Winnetou - a ja zawsze myślałem że to właśnie kwestia przerzucenia się na inny pokarm... zresztą czy naprawdę jest tak mało zwierzyny żeby wykarmić obecnie istniejącą populację drapieżników? która swoją drogą powalająca wielka nie jest ( za wyjątkiem ów lisów... )

:ninja:


#7 Guest_winnetou_*

Guest_winnetou_*
  • Gość

Napisano 21 grudzień 2006 - 10:29

Tomjak, nie przesadzajmy z odszkodowaniami - koła gdzie można mówić o jakimkolwiek stanie zwierzyny drobnej to koła z obwodami o charakterze polnym, ewentualnie z minimalna powierzchnią lasów. Jeśli nie granicza z dużymi kompleksami lesnymi to odszkodowań czesto zwyczajnie nie płaca żadnych lub minimalne (tak jest w okolicach Płocka po prawej stronie Wisły). Koła które mają duże stany dzików i graniczą z dużymi arerałami kukurydzy to fakt, płaca spore sumy, ale... po pierwsze organizuja polowania dewizowe, po drugie ztrzelają dużo zwierzyny i kasa jest ze sukupu. W takich kołach (o dobrym stanie zwierzyny) składki sa także niemałe i dają pokaźny dopływ gotówki do kasy koła.
Inna sprawa, że plany odstrzałów ustala nadlesnictwo. Popytajcie myśłiwych zpolujących w kompleksach lesmych jaki mają stosunek do planów pozyskania, np. jelenia szlachetnego... Zaręczam, że sa powazne rozbierzności między lesnikami i mysiwymi - lesnicy chcą chronić las i ustalają plany czesto niedowykonania, myśliwi chca mieć duże pogłowie zwierzyny.
Ale wracając do drobnej - kiedyś była zasada "kto hoduje ten poluje" i w ślad za nią szły potęrzne działania na rzecz zwiększania liczebności drobnej. Dziś.. cóż.. gro kół ogranicza sie do postawienia kilku podsypów, budek (często na pokaz) i wypuszczenia we wrześniu setki kogutów bażantów (pomijając fakt, że to z prawidłową introdukcją nie ma nic wspólnego) i wystrzelaniu ich w październiku.

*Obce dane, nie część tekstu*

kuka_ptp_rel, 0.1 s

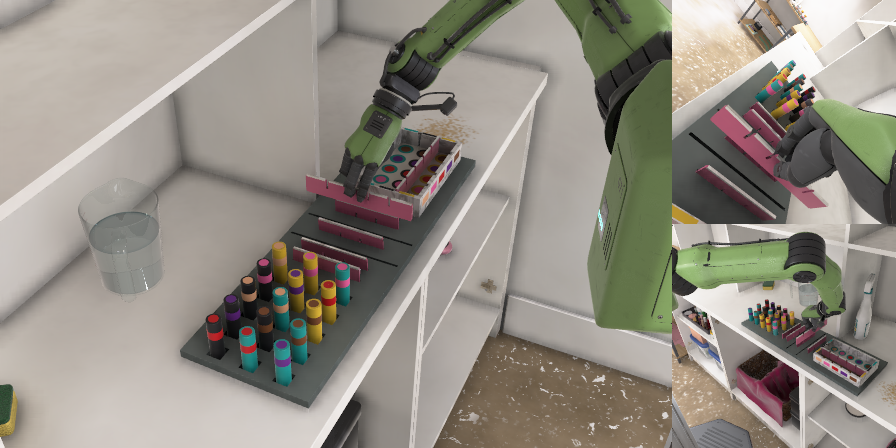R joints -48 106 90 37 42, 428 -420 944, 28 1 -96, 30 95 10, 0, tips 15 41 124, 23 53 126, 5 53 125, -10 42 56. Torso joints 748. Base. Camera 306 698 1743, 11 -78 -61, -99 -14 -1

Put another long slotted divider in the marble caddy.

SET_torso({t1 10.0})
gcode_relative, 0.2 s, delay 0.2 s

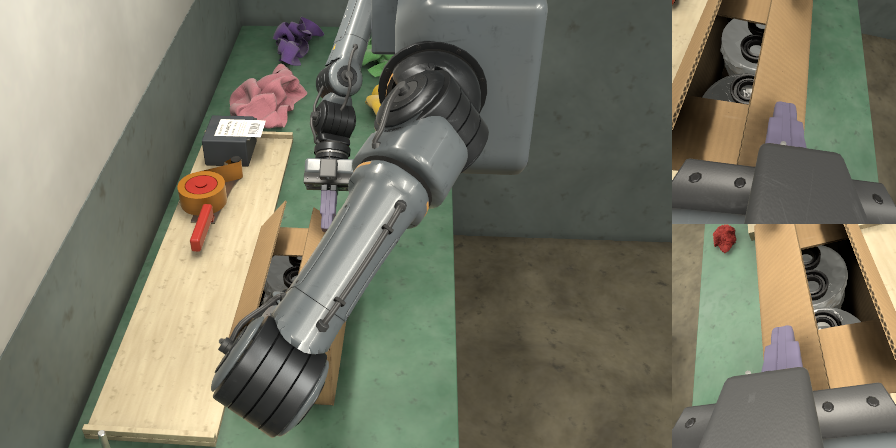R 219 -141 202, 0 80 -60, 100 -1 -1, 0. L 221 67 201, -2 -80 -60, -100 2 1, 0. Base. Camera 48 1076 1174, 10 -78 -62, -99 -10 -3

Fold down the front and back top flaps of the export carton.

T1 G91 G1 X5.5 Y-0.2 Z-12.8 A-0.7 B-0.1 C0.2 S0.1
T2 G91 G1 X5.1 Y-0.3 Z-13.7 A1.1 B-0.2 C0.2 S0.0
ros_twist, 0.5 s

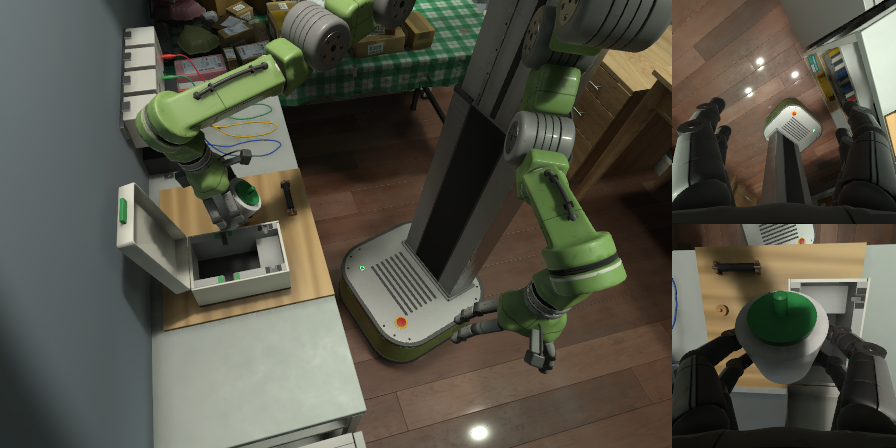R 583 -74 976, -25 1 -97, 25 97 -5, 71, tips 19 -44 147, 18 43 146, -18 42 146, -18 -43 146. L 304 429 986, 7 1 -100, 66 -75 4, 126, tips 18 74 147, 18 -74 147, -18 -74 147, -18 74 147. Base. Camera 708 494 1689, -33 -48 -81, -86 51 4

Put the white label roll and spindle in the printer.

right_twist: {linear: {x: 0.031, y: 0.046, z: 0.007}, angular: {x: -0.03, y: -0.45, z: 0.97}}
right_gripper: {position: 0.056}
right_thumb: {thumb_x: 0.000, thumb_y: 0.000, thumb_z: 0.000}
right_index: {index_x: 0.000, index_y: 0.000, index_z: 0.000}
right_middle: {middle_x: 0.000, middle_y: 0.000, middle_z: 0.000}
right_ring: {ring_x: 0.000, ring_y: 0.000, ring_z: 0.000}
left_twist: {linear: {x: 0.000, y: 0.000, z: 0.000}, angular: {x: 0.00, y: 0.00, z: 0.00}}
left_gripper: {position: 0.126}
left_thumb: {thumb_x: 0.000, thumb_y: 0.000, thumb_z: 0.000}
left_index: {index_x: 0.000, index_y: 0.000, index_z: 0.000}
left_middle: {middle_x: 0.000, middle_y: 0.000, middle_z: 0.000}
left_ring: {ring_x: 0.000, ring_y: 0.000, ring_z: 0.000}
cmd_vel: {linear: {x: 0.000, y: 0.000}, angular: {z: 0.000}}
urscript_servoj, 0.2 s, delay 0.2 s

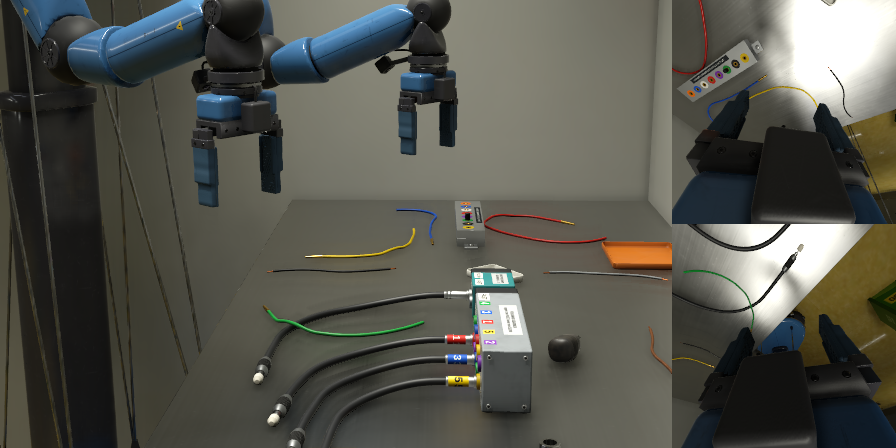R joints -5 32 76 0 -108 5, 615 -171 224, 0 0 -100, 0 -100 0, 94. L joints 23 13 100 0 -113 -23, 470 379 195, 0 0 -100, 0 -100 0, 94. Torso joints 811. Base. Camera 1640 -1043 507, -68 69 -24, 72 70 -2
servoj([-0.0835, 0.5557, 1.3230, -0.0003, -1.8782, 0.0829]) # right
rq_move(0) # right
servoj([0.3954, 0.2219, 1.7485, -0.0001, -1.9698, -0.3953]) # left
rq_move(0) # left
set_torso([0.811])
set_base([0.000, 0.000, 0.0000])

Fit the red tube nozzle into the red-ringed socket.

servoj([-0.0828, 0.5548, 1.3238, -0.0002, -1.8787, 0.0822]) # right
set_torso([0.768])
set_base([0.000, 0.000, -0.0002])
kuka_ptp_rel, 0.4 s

Dunadan, jest naprawdę mało. Zauważyliście co się stało z populacją krzyzówki? Szczególnie na mazowszu - od kilku lat deficyt wody, znikaja śródpolne oczka, olsy kiedyś podmokłe dziś można całym rokiem eksplorowac suchą stopą. Pamiętam kacze "sady" w sierpniu na rżyskach po owsie. A dziś? ktoś to jeszcze u siebie widzi?

#8 tomajk

tomajk
  • Użytkownik
  • 1574 postów

Napisano 21 grudzień 2006 - 12:22

czy aby myślistwo to nie praca

Nigdy nie było pracą uprawianie myślistwa i nigdy pewnie nie będzie, poprostu kiedyś za komuny żadnemu rolnikowi nie wypłacano odszkodowań, a pegeery były wszechobecne a tym zakładom były straty obojętne, więc za sprzedane tusze koła miały sporo kasy więc płacono prowizję dla myśliwych za strzeloną zwierzynę, i było sporo takich zagorzałych strzelców, co robili plan za innych i mieli z tego spore dochody, niestety to "se już newrati" :-D

#9 kostek-brasil

kostek-brasil
  • Użytkownik
  • 488 postów
  • Lokalizacja:
    Piła

Napisano 21 grudzień 2006 - 21:41

Nie będę zabierał głosu w tej kwesti, bo wiem jak na ogół takie dyskusje się kończą. :-D
Wesołych świąt. ;-)

#10 warchlaq

warchlaq
  • Lokalizacja:
    Wsi spokojna

Napisano 22 grudzień 2006 - 02:07

...ale już taki 8 - 68 RWS to wydatek 12zł sz.....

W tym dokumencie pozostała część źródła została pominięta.